Foi uma recepção inesquecível. Na ilha da cidade de Praia, sede do governo, desembarcamos e fomos recebidos por uma multidão com galhos de árvores, tambores e uma grande alegria. Estava acompanhado por Jorge Amado.

Quando vi a alegria naquelas manifestações musicais, virei para Jorge e disse: "Você está vendo o que estou vendo?" E, em seguida, acrescentei: "Estou vendo na beleza dessa multidão em sua manifestação que a alegria do Brasil e do povo brasileiro veio da África. Você pode ver essa multidão aqui em Cabo Verde como eu posso ver no Maranhão, e você, na Bahia."

O sangue africano, fundamentalmente, contribuiu para a formação do caráter e da identidade do povo brasileiro, de tal modo que podemos afirmar sermos um país mestiço. Praticamente nenhum brasileiro pode negar que essa marca esteja presente em seu DNA.

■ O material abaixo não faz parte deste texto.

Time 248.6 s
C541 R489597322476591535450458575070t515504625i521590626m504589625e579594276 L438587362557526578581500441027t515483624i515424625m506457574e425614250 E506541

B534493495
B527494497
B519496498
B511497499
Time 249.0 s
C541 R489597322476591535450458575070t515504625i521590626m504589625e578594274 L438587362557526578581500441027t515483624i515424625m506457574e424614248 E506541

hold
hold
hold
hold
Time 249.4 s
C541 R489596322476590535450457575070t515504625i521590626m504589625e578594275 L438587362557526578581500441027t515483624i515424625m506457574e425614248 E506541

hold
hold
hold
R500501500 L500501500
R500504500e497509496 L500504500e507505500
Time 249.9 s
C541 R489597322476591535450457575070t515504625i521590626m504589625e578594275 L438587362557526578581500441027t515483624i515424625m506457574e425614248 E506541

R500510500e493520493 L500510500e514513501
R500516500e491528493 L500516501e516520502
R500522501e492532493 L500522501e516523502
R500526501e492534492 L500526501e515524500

Pois bem. É uma vergonha que a escravidão no Brasil tenha se prolongado até o fim do século 19. Mas a libertação dos escravos foi um dos maiores movimentos brasileiros na construção de uma consciência nacional contra o sistema de terror que a escravidão representava. 

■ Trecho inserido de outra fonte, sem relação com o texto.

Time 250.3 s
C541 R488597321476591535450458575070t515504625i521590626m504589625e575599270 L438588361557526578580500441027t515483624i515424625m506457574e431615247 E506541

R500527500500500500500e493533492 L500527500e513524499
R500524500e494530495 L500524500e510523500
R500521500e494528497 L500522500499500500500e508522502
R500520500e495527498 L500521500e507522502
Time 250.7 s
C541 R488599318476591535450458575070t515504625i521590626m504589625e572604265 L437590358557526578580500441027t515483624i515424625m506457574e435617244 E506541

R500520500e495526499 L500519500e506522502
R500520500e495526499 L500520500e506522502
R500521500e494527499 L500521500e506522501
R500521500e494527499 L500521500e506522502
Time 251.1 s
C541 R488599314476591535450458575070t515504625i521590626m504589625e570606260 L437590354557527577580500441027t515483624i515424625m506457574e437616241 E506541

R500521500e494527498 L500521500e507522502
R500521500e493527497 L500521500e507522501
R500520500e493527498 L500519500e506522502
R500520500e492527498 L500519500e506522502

O terceiro maior quilombo do Brasil foi comandado pelo Negro Cosme, líder do Quilombo da Lagoa Amarela, no Maranhão. A primeira coisa que fez no Estado foi fundar uma escola de leitura e escrita. Ali se reuniam quase 3 mil negros. Foi mártir, enforcado em Itapecuru-mirim, no Maranhão. 

Não me canso de dizer que, ao lado de Zumbi, a luta da raça negra deve invocar essa figura notável, heroica, brava e altamente revolucionadora, que nos deu o exemplo de querer para o seu povo a ascensão através da educação. 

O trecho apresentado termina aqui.